Refactor code and clean out HTML markup (#252)

larsgeorge-db · web-flow · commit 6d30d12ba1f7 · 2023-09-21T14:06:03.000Z
This was missed merging PR #244
diff --git a/src/databricks/labs/ucx/assessment/__init__.py b/src/databricks/labs/ucx/assessment/__init__.py
@@ -1,3 +0,0 @@
-from databricks.labs.ucx.assessment.assessment import AssessmentToolkit
-
-__all__ = ["AssessmentToolkit"]
diff --git a/src/databricks/labs/ucx/assessment/crawlers.py b/src/databricks/labs/ucx/assessment/crawlers.py
@@ -1,14 +1,18 @@
 import json
-import typing
 from dataclasses import dataclass
 
 from databricks.sdk import WorkspaceClient
 from databricks.sdk.service.jobs import BaseJob
 
 from databricks.labs.ucx.framework.crawlers import CrawlerBase
-from databricks.labs.ucx.hive_metastore.data_objects import ExternalLocationCrawler
 from databricks.labs.ucx.hive_metastore.table_acls import SqlBackend
 
+INCOMPATIBLE_SPARK_CONFIG_KEYS = [
+    "spark.databricks.passthrough.enabled",
+    "spark.hadoop.javax.jdo.option.ConnectionURL",
+    "spark.databricks.hive.metastore.glueCatalog.enabled",
+]
+
 
 @dataclass
 class JobInfo:
@@ -47,42 +51,6 @@ def spark_version_compatibility(spark_version: str) -> str:
     return "supported"
 
 
-class AssessmentToolkit:
-    incompatible_spark_config_keys: typing.ClassVar[tuple] = {
-        "spark.databricks.passthrough.enabled",
-        "spark.hadoop.javax.jdo.option.ConnectionURL",
-        "spark.databricks.hive.metastore.glueCatalog.enabled",
-    }
-
-    def __init__(self, ws: WorkspaceClient, inventory_schema, backend=None):
-        self._all_jobs = None
-        self._all_clusters_by_id = None
-        self._ws = ws
-        self._inventory_schema = inventory_schema
-        self._backend = backend
-        self._external_locations = None
-
-    @staticmethod
-    def _verify_ws_client(w: WorkspaceClient):
-        _me = w.current_user.me()
-        is_workspace_admin = any(g.display == "admins" for g in _me.groups)

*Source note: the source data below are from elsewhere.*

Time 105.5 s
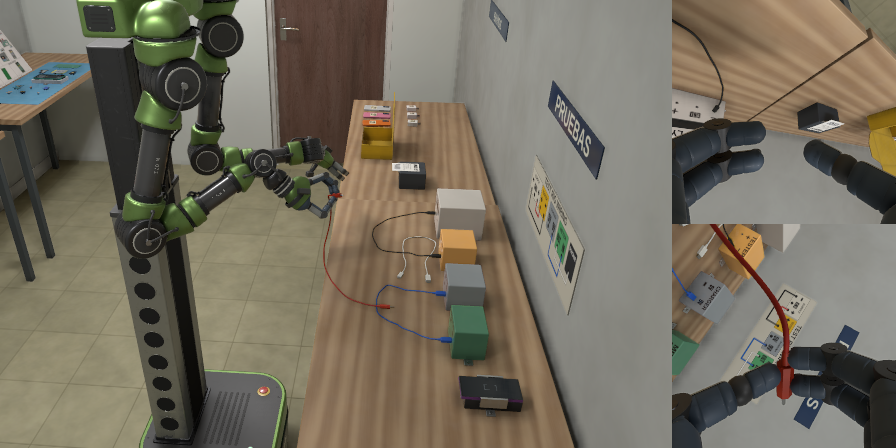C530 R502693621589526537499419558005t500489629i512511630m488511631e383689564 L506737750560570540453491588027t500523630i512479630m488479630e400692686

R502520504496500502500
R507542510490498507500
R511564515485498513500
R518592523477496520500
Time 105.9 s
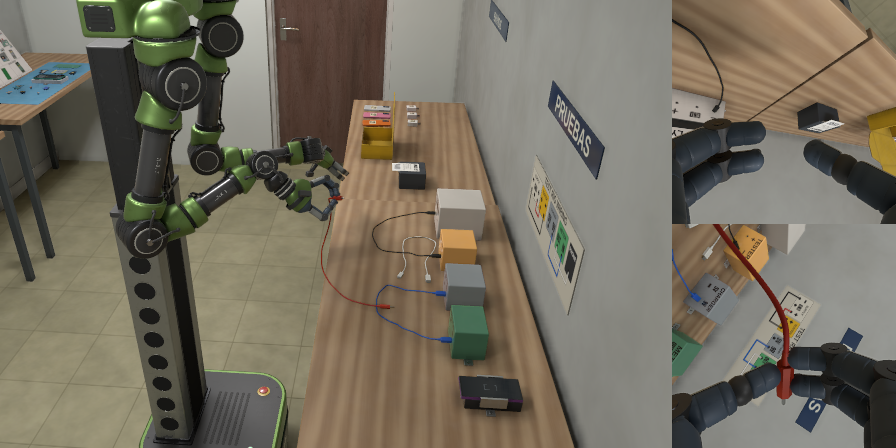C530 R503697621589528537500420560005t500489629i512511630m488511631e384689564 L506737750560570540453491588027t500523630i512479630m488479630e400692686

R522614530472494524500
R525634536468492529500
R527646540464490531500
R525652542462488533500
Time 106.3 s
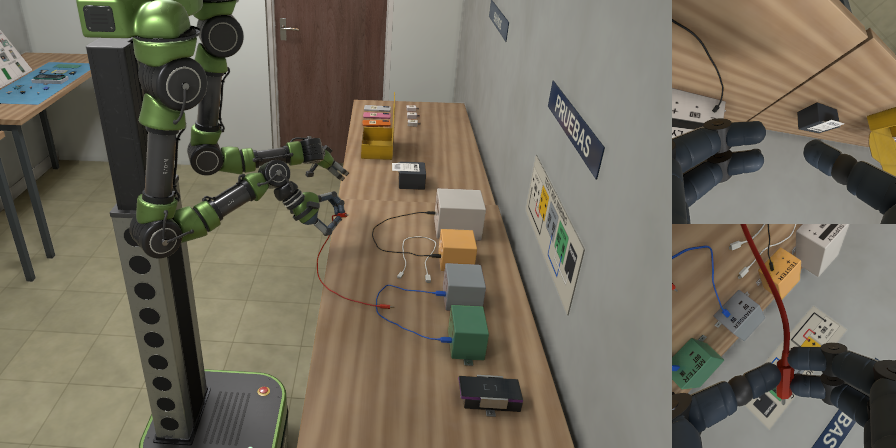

-        if not is_workspace_admin:
-            msg = "Current user is not a workspace admin"
-            raise RuntimeError(msg)
-
-    def generate_external_location_list(self):
-        crawler = ExternalLocationCrawler(self._ws, self._backend, self._inventory_schema)
-        return crawler.snapshot()
-
-    def generate_job_assessment(self):
-        crawler = JobsCrawler(self._ws, self._backend, self._inventory_schema)
-        return crawler.snapshot()
-
-    def generate_cluster_assessment(self):
-        crawler = ClustersCrawler(self._ws, self._backend, self._inventory_schema)
-        return crawler.snapshot()
-
-
 class ClustersCrawler(CrawlerBase):
     def __init__(self, ws: WorkspaceClient, sbe: SqlBackend, schema):
         super().__init__(sbe, "hive_metastore", schema, "clusters")
@@ -101,7 +69,7 @@ def _assess_clusters(self, all_clusters):
                 failures.append(f"not supported DBR: {cluster.spark_version}")
 
             if cluster.spark_conf is not None:
-                for k in AssessmentToolkit.incompatible_spark_config_keys:
+                for k in INCOMPATIBLE_SPARK_CONFIG_KEYS:
                     if k in cluster.spark_conf:
                         failures.append(f"unsupported config: {k}")
 
@@ -162,7 +130,7 @@ def _assess_jobs(self, all_jobs: list[BaseJob], all_clusters_by_id) -> list[JobI
                 job_assessment[job.job_id].add(f"not supported DBR: {cluster_config.spark_version}")
 
             if cluster_config.spark_conf is not None:
-                for k in AssessmentToolkit.incompatible_spark_config_keys:
+                for k in INCOMPATIBLE_SPARK_CONFIG_KEYS:
                     if k in cluster_config.spark_conf:
                         job_assessment[job.job_id].add(f"unsupported config: {k}")
 
diff --git a/src/databricks/labs/ucx/runtime.py b/src/databricks/labs/ucx/runtime.py
@@ -4,11 +4,12 @@
 
 from databricks.sdk import WorkspaceClient
 
-from databricks.labs.ucx.assessment import AssessmentToolkit
+from databricks.labs.ucx.assessment.crawlers import ClustersCrawler, JobsCrawler
 from databricks.labs.ucx.config import MigrationConfig
 from databricks.labs.ucx.framework.crawlers import RuntimeBackend
 from databricks.labs.ucx.framework.tasks import task, trigger
 from databricks.labs.ucx.hive_metastore import TaclToolkit
+from databricks.labs.ucx.hive_metastore.data_objects import ExternalLocationCrawler
 from databricks.labs.ucx.hive_metastore.list_mounts import Mounts
 from databricks.labs.ucx.workspace_access import GroupMigrationToolkit
 
@@ -80,44 +81,38 @@ def inventorize_external_locations(cfg: MigrationConfig):
     These external_locations will be created in a later stage before the table can be migrated.
     """
     ws = WorkspaceClient(config=cfg.to_databricks_config())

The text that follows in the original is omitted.